The following week on October 25th,  things were normal as usual, that morning I had woke up with a  pain to my groin area, I had brushed it off as a pulled muscle because I had worked out the night before. When I got to work I started having mild cramps, in the back of my mind my OB speech started up. But I once again brushed it off. (All I could do was think, it  can’t happen to me). At lunch I went to the restroom and when I checked I was spotting and the cramps where stronger. An hour later I checked again and I wiped red, my heart dropped at that moment. I remember trying to dial my doctors number and my hands shaking bad. They told me to come in and they would do a blood draw and check my HCG levels. I found my boss, let her know what was happening and left to the clinic. I finally called my fiancé and told him what was going on, I did the best I could and kept calm trying not to scare him, while I was screaming inside. He had just started a new job and was on his second day of work. He kept telling me that he was going to leave and meet me at the clinic. But I told him not to, because he had just started and that more than likely it was a false alarm.

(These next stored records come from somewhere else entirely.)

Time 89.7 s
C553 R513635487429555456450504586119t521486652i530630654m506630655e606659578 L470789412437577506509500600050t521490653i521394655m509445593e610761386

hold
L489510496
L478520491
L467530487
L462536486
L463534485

My cramps started turning into painful stabs and with each stab of pain came the fear. The drive to the clinic was the longest drive of my life. I prayed to God, I prayed to every saint I could think of, I even prayed a full rosary, before I got to the clinic, I bargained with God to please let me not lose my baby. Once I got there I had the sudden urge to urinate, when I went, that’s where it happened. I had a complete miscarriage in the bathroom of my clinic, I started sobbing inconsolably.  I went to the nurse and I told her, she lead me to one of the exam rooms and thats when my doctor came in all I could do was shake my head when he look at me. He sat down next to me and gave me some comforting words. But nothing could fill the emptiness that I felt in my body the urge that my baby was missing. The ache in my heart that was threating to destroy me at that very moment, was unbearable. I left the clinic and call my fiancé and broke the news to him. He was devastated, but I kept calm and told him that I was ok, that it was something that I couldn’t have stopped from happening. He wanted to rush home but I told him to stay at work, I could hear his heart drop in his voice. I told him I would go home and that I wanted to just be alone. When I got home my pain had gotten worse, I passed what was left in my uterus. I cried myself to sleep that night hoping that when I woke up it was just a nightmare. But I never woke up from the nightmare.

 

The next week at work, I went to my office and was getting ready for my appointments. All of a sudden I felt like  that the walls of the office where going to crumble down on me. The rage that I felt because all of these women that where there to get there first OB check-up and I had nothing. These women that where coming in with a late pregnancy and no prenatal care, these woman that where on their 5th or 6th pregnancy . What about me? What did I do to deserve the pain that I felt, I did everything right, I had dreams and hopes for that little person that was no longer in me.

I wouldn’t talk to my fiancé about, I couldn’t begin to understand that he was hurting to, almost as much as I was. Till the day he broke down and admitted just how much pain he was in to. That he was trying to keep it together while I felt that my world was falling apart. Only until then did we try and move forward. Months have passed and the pain has gotten just a little less, but there are moments when out of nowhere the pain comes and hits me, I look at the calender and I think we would have know the sex of our baby. Or it feels like everywhere you go there are babies every where. At that time two of my sisters-in-laws had just had babies and i couldn’t bring myself to go to their homes, because I couldn’t bare the pain i felt, the jealously and envy, that why them and not me. At first I didn’t want to even think about trying again, I didn’t want to ever get pregnant again. But then I would get moments where all I wanted was to be pregnant and feel how I had before. It’s been four months and I believe that I’m actually ready to try again. But I still have that fear in me, what if? What if October 25th repeats itself, I’m I strong enough to handle it?